A jet pilot flies 100 km north to an airport, then 1400 km east to another airport, then finally 1000 km north to a third airport.
a) What is the total distance covered by the plane?
b) How far is the pilot from the original point of take
(a) 100+1400+1000 = 2500 km
(b) Since he ends up 1100 N and 1400E,
d^2 = 1100^2 + 1400^2
a) To find the total distance covered by the plane, we need to calculate the sum of the distances traveled in each direction. The plane traveled 100 km north, 1400 km east, and finally 1000 km north. Therefore, the total distance covered by the plane is 100 + 1400 + 1000 = 2500 km.

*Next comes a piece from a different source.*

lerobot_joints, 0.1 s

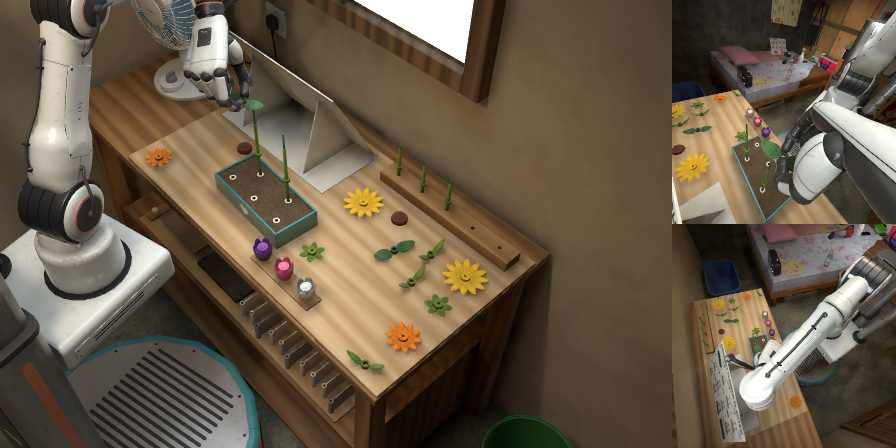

b) To find how far the pilot is from the original point of takeoff, we can use the Pythagorean theorem. The pilot traveled 100 km north and then 1000 km north, resulting in a total northward distance of 100 + 1000 = 1100 km. The plane traveled 1400 km east, so we have a right triangle with one leg 1100 km and the other leg 1400 km.
Using the Pythagorean theorem, we can calculate the distance from the original point of takeoff:
Distance = √(1100^2 + 1400^2) = √(1210000 + 1960000) = √3170000 ≈ 1781.86 km
Therefore, the pilot is approximately 1781.86 km from the original point of takeoff.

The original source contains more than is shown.